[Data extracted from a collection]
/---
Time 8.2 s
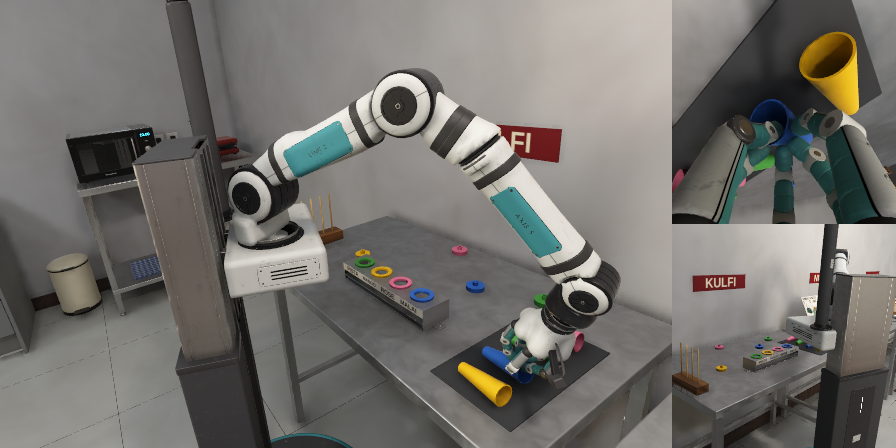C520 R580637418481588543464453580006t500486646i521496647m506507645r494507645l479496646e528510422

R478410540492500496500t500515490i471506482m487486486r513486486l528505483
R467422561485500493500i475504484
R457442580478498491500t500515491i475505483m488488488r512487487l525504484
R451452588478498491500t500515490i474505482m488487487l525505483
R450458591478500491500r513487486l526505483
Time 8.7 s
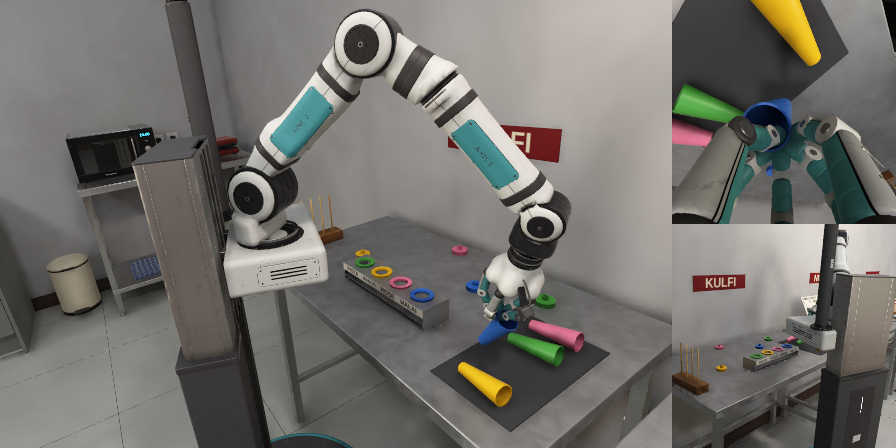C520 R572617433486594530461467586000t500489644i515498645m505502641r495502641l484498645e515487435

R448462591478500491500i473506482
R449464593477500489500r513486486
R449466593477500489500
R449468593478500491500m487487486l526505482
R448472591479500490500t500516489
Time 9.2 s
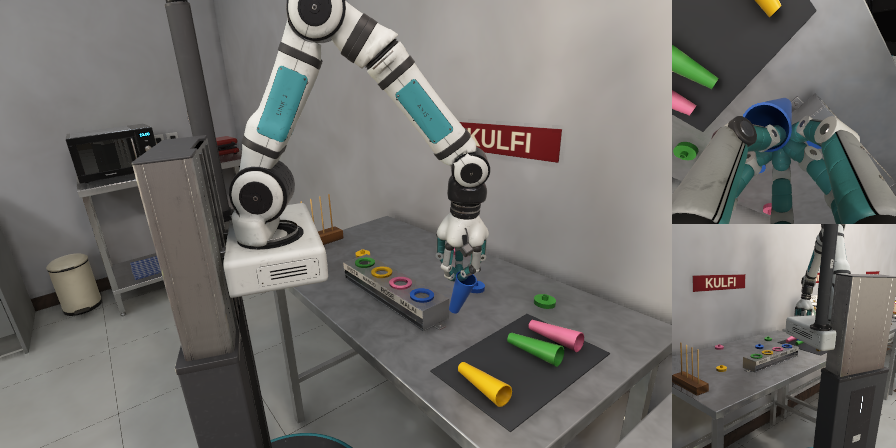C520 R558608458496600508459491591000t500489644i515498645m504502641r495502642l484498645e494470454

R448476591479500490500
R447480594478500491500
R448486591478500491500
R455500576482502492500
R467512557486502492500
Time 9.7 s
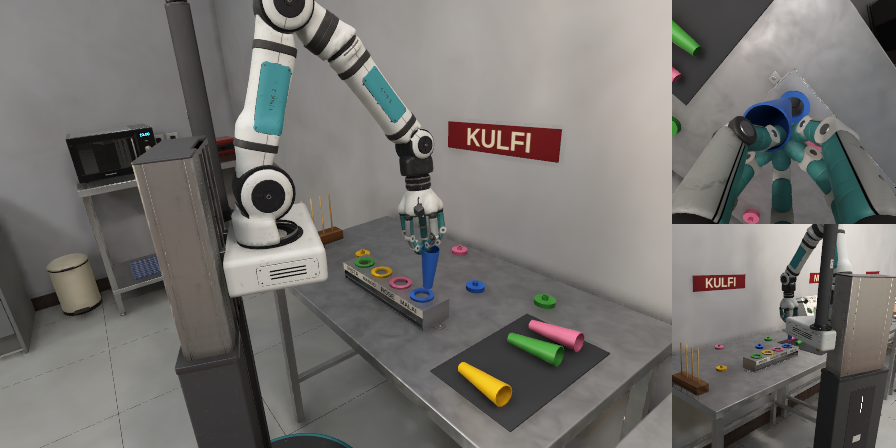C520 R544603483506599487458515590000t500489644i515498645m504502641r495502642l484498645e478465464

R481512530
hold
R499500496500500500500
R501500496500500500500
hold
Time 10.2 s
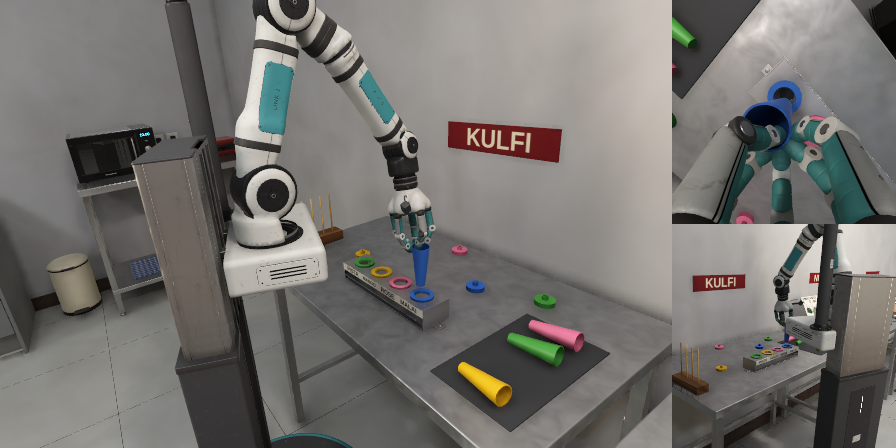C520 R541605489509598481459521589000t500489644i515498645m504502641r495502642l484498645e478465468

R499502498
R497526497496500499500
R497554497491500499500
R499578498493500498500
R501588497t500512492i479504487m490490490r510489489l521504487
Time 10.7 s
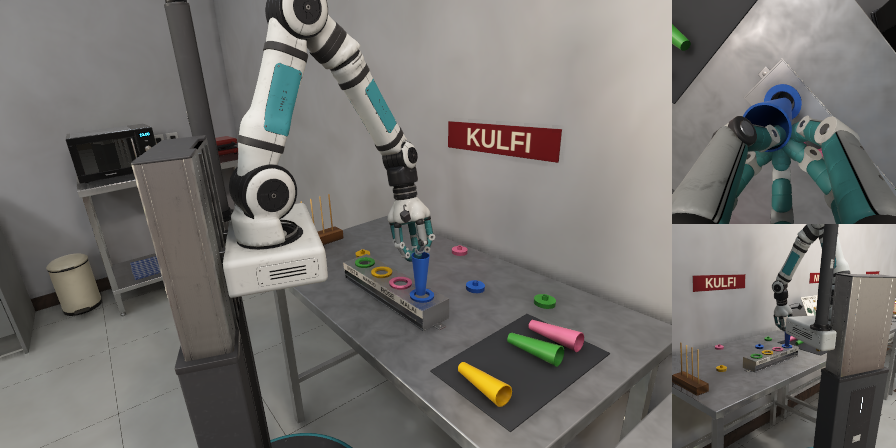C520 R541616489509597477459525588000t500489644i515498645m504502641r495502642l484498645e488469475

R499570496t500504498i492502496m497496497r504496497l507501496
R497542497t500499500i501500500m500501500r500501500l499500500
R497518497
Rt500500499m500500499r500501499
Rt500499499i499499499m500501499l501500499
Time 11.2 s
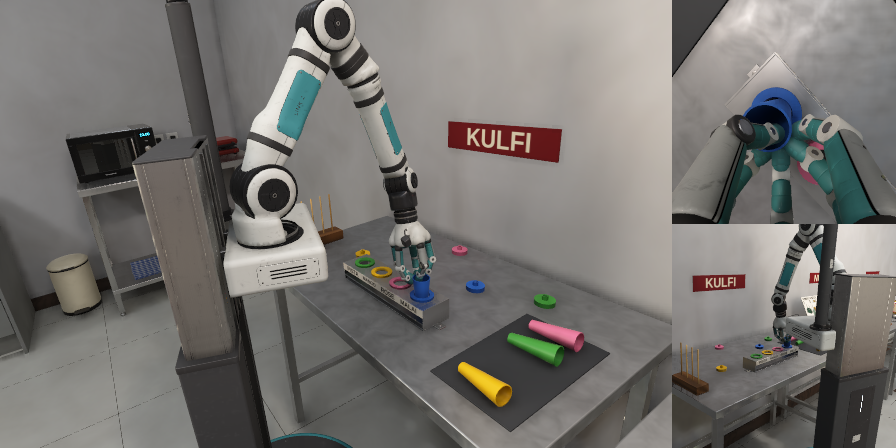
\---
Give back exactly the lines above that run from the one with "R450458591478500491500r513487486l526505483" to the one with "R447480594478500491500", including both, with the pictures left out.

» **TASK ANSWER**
R450458591478500491500r513487486l526505483
Time 8.7 s
C520 R572617433486594530461467586000t500489644i515498645m505502641r495502641l484498645e515487435

R448462591478500491500i473506482
R449464593477500489500r513486486
R449466593477500489500
R449468593478500491500m487487486l526505482
R448472591479500490500t500516489
Time 9.2 s
C520 R558608458496600508459491591000t500489644i515498645m504502641r495502642l484498645e494470454

R448476591479500490500
R447480594478500491500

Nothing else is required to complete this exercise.